N’espérer que la tranquillité, c’est déjà mourir un peu. Exister sans illusion sur un sens, à l’image des
existentialistes, semble très réducteur ; mais exister en sachant ce que nous sommes permet d’éviter
la lamentation sur notre sort et transforme le destin - même parfois malheureux - en force. En
mécanique une force est liée inexorablement à un mouvement, il faut donc utiliser cette force pour
se mouvoir car plus que la diversité, l’avenir humain est dans le mouvement de son esprit. Ne
devenons pas des arthrosiques repentants d’une inactivité passée. Personne n’a un destin mais
chacun peut croiser le destin. Bonaparte n’avait pas le destin de devenir Napoléon, De gaulle n’avait
pas le destin d’appeler la France à résister, ils n’ont fait que rencontrer des situations qui ont révélé
en eux le désir de l’action. Des millions de français subissaient aussi ces situations or eux seuls ont
laissé un nom dans l’Histoire, ce n’est pas pour cela qu’il faut leur prêter un destin; c’est ce dont ils
étaient construits qui leur a permis de dominer ces situations, à l’inverse de tous les autres. Et dans
nos vies plus banales il en est ainsi également.

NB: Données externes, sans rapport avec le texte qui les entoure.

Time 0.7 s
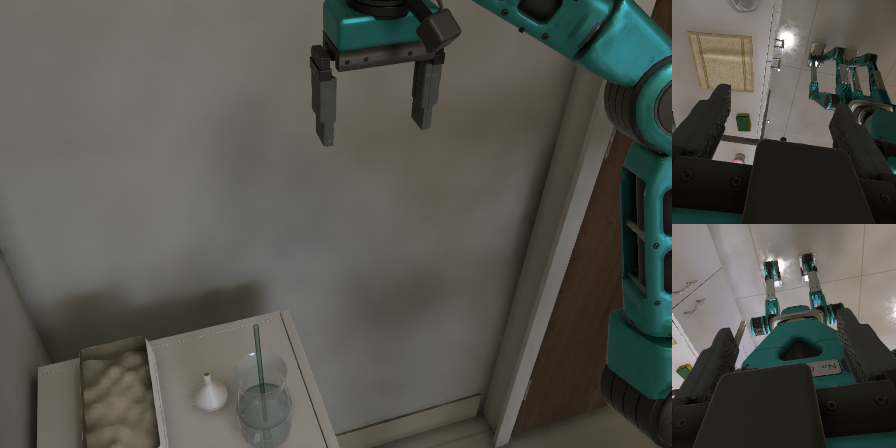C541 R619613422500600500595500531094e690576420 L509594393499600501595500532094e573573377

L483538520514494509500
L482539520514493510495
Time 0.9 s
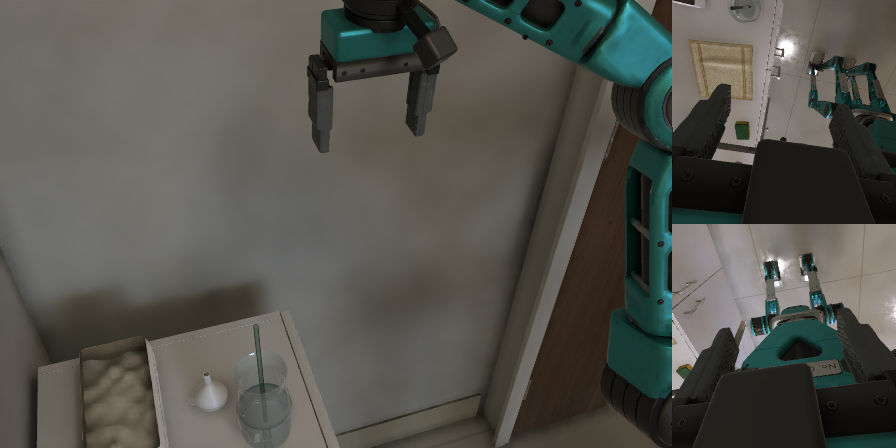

Le « Destin » est un état immanent de toutes les
situations que nous pouvons imager ou non d’ailleurs et qui se révèle lors d’une conjonction à faible
probabilité d’existence de ces situations avec son « étant-propre ». Même si le monde de la Volonté
est fondamental pour nos comportements, c’est dans le monde réel de la représentation, visible de
tous, qui est le concret de notre quotidienneté puisque c’est dans celui que nous évoluons, que notre
liberté affrontera le Destin qui ne devra être alors considéré ni tel un fardeau ni une chance, mais
qui se transformera en notre propre construction.